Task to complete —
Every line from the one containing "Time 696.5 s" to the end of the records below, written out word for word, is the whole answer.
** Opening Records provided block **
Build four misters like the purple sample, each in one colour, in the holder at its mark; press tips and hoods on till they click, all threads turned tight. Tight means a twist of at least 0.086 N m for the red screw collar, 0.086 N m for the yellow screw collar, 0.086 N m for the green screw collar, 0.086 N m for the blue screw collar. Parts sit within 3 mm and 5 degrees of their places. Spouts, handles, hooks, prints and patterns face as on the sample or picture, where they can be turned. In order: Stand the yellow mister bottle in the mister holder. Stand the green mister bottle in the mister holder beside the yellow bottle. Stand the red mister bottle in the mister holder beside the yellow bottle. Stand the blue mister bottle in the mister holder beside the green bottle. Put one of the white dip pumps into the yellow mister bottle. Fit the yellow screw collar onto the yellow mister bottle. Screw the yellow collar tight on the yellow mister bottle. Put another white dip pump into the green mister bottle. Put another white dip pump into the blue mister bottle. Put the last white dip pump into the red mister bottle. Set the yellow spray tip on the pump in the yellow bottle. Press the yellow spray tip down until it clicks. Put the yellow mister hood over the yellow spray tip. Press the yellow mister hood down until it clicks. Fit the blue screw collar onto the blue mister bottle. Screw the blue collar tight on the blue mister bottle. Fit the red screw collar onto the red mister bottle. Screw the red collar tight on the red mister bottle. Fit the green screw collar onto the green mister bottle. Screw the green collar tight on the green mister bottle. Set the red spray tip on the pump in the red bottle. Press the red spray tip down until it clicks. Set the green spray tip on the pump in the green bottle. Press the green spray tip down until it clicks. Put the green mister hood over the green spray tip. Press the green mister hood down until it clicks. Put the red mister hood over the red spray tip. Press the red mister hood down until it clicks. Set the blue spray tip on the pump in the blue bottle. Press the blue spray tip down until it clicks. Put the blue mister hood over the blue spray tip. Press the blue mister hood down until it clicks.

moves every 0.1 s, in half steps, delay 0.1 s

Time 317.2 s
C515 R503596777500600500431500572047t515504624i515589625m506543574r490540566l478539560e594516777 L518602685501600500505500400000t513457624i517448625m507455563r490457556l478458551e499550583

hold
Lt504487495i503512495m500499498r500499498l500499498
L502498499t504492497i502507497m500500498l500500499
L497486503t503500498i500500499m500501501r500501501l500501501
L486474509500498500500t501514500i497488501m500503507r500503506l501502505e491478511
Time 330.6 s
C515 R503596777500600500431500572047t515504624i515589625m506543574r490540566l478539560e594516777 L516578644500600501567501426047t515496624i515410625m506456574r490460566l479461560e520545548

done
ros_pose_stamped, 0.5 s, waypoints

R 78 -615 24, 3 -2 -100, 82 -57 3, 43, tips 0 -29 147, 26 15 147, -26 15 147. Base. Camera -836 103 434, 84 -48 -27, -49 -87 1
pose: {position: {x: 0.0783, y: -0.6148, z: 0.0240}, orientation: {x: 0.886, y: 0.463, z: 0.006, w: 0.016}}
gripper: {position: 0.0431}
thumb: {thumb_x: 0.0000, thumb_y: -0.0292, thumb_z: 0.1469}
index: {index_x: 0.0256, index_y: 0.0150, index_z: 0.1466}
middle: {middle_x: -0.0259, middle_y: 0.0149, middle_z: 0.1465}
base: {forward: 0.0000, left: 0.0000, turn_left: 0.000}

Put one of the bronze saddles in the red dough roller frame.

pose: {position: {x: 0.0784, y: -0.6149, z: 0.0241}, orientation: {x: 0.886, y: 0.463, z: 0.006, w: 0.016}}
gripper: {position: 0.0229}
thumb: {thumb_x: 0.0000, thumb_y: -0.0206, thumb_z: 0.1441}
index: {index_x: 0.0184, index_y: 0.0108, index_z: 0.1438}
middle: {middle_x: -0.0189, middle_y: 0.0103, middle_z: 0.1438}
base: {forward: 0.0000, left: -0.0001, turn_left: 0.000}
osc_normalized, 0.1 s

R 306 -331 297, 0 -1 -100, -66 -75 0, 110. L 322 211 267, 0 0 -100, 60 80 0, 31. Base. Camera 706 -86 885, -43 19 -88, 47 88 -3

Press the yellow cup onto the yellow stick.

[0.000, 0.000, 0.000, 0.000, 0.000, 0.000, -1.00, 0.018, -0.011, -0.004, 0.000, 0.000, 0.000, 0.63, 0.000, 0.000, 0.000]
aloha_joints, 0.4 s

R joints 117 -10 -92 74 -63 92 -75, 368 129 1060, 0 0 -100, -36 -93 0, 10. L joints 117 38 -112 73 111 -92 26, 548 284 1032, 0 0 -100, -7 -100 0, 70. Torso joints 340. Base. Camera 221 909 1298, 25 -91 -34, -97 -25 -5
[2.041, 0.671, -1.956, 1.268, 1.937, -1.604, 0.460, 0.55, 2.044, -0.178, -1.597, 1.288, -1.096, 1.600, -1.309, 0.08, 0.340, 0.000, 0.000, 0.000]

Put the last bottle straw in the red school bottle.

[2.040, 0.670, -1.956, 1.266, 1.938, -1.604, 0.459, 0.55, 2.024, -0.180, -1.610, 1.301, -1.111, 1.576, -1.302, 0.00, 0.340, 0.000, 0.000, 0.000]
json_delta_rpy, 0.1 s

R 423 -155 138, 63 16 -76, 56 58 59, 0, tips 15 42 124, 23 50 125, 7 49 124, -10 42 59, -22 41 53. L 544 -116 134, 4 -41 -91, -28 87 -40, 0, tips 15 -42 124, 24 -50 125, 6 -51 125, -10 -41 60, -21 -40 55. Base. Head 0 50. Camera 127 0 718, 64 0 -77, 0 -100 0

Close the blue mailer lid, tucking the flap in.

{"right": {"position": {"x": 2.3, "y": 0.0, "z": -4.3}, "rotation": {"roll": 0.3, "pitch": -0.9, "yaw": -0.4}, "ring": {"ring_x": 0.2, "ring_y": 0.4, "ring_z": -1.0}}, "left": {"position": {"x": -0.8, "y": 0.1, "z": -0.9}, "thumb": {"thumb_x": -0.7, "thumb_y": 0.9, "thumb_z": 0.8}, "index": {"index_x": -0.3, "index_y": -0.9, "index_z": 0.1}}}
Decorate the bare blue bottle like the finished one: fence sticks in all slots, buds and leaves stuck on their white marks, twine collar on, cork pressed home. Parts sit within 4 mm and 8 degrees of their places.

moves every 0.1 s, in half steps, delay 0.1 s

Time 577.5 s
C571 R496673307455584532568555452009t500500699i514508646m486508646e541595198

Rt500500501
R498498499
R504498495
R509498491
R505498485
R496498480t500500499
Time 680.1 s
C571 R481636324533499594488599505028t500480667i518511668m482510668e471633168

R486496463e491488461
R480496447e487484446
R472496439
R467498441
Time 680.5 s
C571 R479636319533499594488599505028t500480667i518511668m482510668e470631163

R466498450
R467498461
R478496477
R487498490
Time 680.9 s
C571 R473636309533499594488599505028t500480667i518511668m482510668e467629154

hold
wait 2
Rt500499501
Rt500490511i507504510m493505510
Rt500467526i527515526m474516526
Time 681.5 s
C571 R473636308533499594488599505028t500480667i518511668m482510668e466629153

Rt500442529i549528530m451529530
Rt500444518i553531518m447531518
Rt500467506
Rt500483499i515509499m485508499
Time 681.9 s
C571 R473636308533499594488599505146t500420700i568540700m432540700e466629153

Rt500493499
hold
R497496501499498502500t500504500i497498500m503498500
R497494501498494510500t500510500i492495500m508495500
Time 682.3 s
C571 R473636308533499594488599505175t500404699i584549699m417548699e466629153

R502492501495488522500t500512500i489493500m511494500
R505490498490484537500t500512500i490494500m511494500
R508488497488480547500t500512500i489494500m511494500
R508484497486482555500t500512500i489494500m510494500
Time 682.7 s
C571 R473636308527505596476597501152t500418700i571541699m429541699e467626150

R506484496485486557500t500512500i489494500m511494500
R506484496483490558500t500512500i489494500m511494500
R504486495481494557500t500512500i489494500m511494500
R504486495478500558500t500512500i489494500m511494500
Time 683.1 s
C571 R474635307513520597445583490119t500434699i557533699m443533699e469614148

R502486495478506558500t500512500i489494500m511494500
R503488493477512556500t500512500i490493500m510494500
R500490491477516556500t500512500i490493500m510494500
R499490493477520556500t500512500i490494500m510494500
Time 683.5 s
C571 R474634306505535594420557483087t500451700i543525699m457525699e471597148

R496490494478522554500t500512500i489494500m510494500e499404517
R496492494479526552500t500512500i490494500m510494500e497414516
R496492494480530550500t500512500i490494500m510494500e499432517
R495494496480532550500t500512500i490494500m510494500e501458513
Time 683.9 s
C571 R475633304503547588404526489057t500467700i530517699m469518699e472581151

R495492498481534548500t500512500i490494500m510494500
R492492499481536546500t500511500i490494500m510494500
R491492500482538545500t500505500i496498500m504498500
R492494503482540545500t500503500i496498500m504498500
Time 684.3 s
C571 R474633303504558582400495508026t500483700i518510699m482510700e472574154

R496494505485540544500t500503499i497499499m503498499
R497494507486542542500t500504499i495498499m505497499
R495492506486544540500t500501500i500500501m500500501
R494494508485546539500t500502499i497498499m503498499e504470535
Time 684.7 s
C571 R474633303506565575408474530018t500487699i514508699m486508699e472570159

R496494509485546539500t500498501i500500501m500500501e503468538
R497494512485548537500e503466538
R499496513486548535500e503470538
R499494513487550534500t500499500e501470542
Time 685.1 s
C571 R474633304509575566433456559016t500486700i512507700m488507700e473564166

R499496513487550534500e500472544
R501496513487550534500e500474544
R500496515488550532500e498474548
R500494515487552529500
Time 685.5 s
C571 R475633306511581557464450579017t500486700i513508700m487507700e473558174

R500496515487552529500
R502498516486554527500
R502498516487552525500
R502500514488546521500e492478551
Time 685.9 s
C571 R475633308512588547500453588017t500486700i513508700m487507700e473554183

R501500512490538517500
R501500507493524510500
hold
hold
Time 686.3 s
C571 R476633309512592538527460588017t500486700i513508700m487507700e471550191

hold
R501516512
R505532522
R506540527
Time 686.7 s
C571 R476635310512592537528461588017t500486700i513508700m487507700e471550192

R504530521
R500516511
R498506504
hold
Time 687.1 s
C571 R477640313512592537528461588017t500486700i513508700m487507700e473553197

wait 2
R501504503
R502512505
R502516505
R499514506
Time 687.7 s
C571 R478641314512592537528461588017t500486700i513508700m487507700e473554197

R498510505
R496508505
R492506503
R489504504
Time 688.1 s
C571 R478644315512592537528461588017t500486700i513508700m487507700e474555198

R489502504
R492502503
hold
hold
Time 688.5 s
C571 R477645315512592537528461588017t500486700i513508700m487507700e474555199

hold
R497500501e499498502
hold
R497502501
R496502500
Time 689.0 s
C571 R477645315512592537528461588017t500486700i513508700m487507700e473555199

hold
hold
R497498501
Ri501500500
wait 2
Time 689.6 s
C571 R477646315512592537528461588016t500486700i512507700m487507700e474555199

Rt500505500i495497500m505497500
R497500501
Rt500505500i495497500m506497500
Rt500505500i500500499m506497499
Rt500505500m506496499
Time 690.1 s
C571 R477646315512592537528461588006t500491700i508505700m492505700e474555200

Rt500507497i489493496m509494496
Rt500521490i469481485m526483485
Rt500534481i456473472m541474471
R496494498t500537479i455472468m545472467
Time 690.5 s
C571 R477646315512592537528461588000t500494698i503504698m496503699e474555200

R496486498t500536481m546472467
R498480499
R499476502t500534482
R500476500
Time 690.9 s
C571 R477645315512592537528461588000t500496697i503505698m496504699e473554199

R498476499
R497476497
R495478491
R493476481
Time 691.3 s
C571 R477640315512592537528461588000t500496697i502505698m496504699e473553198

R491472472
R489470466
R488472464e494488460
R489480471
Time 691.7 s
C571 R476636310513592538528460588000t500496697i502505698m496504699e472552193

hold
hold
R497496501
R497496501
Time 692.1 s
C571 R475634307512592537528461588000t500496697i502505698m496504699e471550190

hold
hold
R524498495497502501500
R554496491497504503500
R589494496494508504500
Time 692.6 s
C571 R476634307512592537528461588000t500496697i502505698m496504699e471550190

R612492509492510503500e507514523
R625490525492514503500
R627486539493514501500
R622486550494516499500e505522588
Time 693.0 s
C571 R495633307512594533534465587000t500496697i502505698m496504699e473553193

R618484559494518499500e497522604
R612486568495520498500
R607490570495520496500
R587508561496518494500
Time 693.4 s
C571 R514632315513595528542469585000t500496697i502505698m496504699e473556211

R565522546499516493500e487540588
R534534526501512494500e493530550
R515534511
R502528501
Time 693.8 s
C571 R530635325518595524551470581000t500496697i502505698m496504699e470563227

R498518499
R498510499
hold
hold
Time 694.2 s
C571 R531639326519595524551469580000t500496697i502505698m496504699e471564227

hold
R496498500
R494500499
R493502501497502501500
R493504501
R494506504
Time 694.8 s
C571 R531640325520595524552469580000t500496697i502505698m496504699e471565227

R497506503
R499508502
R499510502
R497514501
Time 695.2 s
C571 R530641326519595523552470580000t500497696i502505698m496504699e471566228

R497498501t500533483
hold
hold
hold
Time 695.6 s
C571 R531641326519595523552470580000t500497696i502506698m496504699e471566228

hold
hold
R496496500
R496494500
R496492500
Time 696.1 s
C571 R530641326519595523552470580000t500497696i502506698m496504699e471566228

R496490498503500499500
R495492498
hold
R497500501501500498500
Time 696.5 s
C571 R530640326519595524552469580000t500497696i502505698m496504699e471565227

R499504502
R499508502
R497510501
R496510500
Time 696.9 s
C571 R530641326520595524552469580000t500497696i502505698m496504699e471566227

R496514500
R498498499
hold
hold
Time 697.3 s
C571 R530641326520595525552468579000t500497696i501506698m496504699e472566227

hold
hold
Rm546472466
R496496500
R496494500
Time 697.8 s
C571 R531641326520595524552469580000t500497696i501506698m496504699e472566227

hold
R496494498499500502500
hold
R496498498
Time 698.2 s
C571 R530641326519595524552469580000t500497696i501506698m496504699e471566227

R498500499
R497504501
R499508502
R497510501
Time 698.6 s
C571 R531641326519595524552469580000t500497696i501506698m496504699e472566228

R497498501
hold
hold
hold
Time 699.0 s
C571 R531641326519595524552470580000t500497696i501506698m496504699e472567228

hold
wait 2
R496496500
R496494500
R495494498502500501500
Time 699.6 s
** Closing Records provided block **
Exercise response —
Time 696.5 s
C571 R530640326519595524552469580000t500497696i502505698m496504699e471565227

R499504502
R499508502
R497510501
R496510500
Time 696.9 s
C571 R530641326520595524552469580000t500497696i502505698m496504699e471566227

R496514500
R498498499
hold
hold
Time 697.3 s
C571 R530641326520595525552468579000t500497696i501506698m496504699e472566227

hold
hold
Rm546472466
R496496500
R496494500
Time 697.8 s
C571 R531641326520595524552469580000t500497696i501506698m496504699e472566227

hold
R496494498499500502500
hold
R496498498
Time 698.2 s
C571 R530641326519595524552469580000t500497696i501506698m496504699e471566227

R498500499
R497504501
R499508502
R497510501
Time 698.6 s
C571 R531641326519595524552469580000t500497696i501506698m496504699e472566228

R497498501
hold
hold
hold
Time 699.0 s
C571 R531641326519595524552470580000t500497696i501506698m496504699e472567228

hold
wait 2
R496496500
R496494500
R495494498502500501500
Time 699.6 s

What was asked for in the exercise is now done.